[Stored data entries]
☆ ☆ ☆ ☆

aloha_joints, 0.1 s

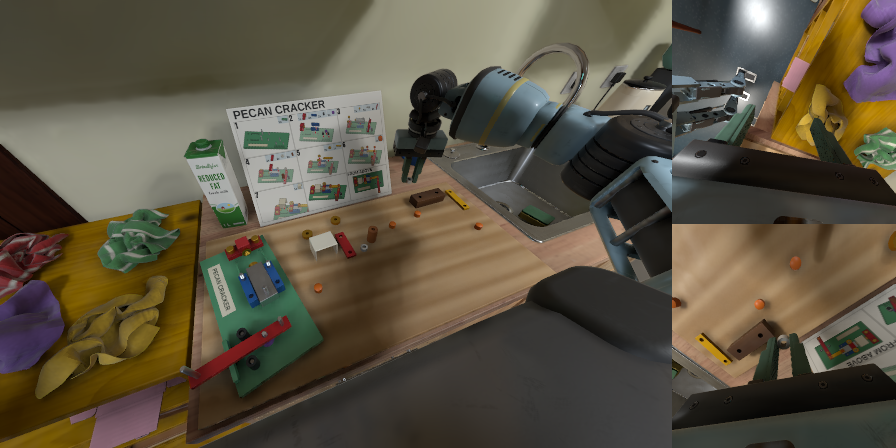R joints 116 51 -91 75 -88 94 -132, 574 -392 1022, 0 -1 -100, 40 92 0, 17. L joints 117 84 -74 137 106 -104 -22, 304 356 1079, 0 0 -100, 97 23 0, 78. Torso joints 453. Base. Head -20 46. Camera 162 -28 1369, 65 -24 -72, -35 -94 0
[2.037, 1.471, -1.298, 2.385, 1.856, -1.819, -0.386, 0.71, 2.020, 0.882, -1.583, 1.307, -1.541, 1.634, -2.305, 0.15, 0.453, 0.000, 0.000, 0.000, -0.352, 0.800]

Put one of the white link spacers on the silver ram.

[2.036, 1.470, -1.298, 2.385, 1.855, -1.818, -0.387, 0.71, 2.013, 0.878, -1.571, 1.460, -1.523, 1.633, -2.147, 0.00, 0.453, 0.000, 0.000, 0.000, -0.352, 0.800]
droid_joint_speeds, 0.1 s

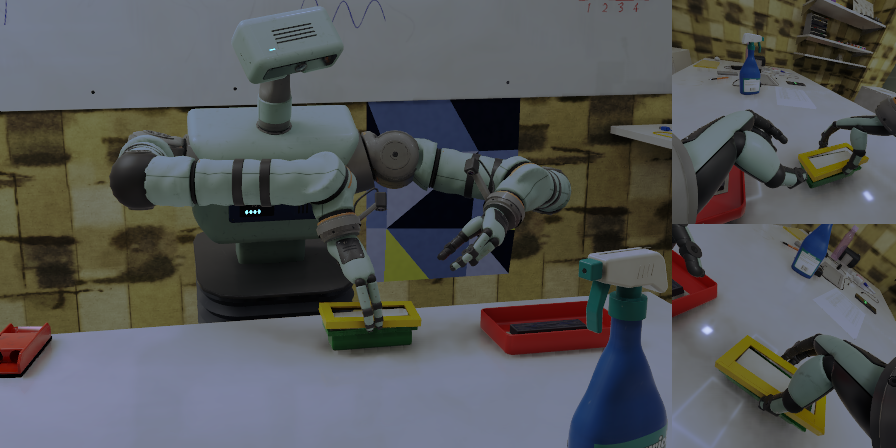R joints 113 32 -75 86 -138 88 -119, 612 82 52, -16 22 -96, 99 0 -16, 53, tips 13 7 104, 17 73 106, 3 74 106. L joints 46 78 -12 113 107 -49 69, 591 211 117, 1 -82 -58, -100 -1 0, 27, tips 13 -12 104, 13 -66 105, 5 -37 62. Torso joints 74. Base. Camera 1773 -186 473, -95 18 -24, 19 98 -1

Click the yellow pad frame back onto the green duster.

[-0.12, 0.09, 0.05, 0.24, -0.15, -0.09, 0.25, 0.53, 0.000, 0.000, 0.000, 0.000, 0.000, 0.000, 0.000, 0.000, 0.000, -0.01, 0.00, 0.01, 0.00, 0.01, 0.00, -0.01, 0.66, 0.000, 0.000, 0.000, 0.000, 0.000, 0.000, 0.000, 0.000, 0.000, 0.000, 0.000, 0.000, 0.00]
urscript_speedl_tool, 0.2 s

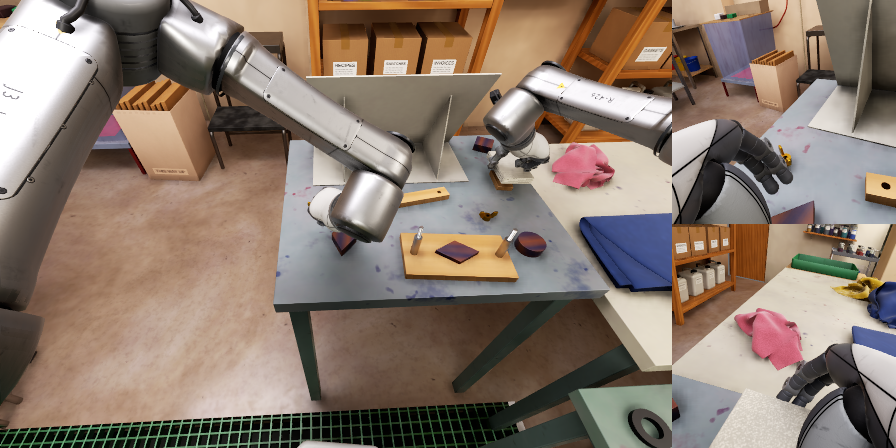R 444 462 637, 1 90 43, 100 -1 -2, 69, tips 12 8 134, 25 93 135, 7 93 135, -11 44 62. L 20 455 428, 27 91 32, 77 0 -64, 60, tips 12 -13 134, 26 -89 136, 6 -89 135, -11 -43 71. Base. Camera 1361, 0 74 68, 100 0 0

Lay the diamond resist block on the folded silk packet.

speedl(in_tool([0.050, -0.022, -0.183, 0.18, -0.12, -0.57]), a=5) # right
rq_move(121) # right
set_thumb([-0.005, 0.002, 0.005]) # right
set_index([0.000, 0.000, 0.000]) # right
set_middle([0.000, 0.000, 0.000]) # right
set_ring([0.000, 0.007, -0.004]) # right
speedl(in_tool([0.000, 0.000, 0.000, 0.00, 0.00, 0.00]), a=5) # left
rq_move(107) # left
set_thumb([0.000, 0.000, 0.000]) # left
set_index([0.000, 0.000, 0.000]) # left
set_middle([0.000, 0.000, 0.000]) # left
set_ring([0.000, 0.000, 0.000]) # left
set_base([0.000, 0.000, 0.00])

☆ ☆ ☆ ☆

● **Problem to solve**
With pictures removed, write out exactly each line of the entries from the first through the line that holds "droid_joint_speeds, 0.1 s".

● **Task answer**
aloha_joints, 0.1 s

R joints 116 51 -91 75 -88 94 -132, 574 -392 1022, 0 -1 -100, 40 92 0, 17. L joints 117 84 -74 137 106 -104 -22, 304 356 1079, 0 0 -100, 97 23 0, 78. Torso joints 453. Base. Head -20 46. Camera 162 -28 1369, 65 -24 -72, -35 -94 0
[2.037, 1.471, -1.298, 2.385, 1.856, -1.819, -0.386, 0.71, 2.020, 0.882, -1.583, 1.307, -1.541, 1.634, -2.305, 0.15, 0.453, 0.000, 0.000, 0.000, -0.352, 0.800]

Put one of the white link spacers on the silver ram.

[2.036, 1.470, -1.298, 2.385, 1.855, -1.818, -0.387, 0.71, 2.013, 0.878, -1.571, 1.460, -1.523, 1.633, -2.147, 0.00, 0.453, 0.000, 0.000, 0.000, -0.352, 0.800]
droid_joint_speeds, 0.1 s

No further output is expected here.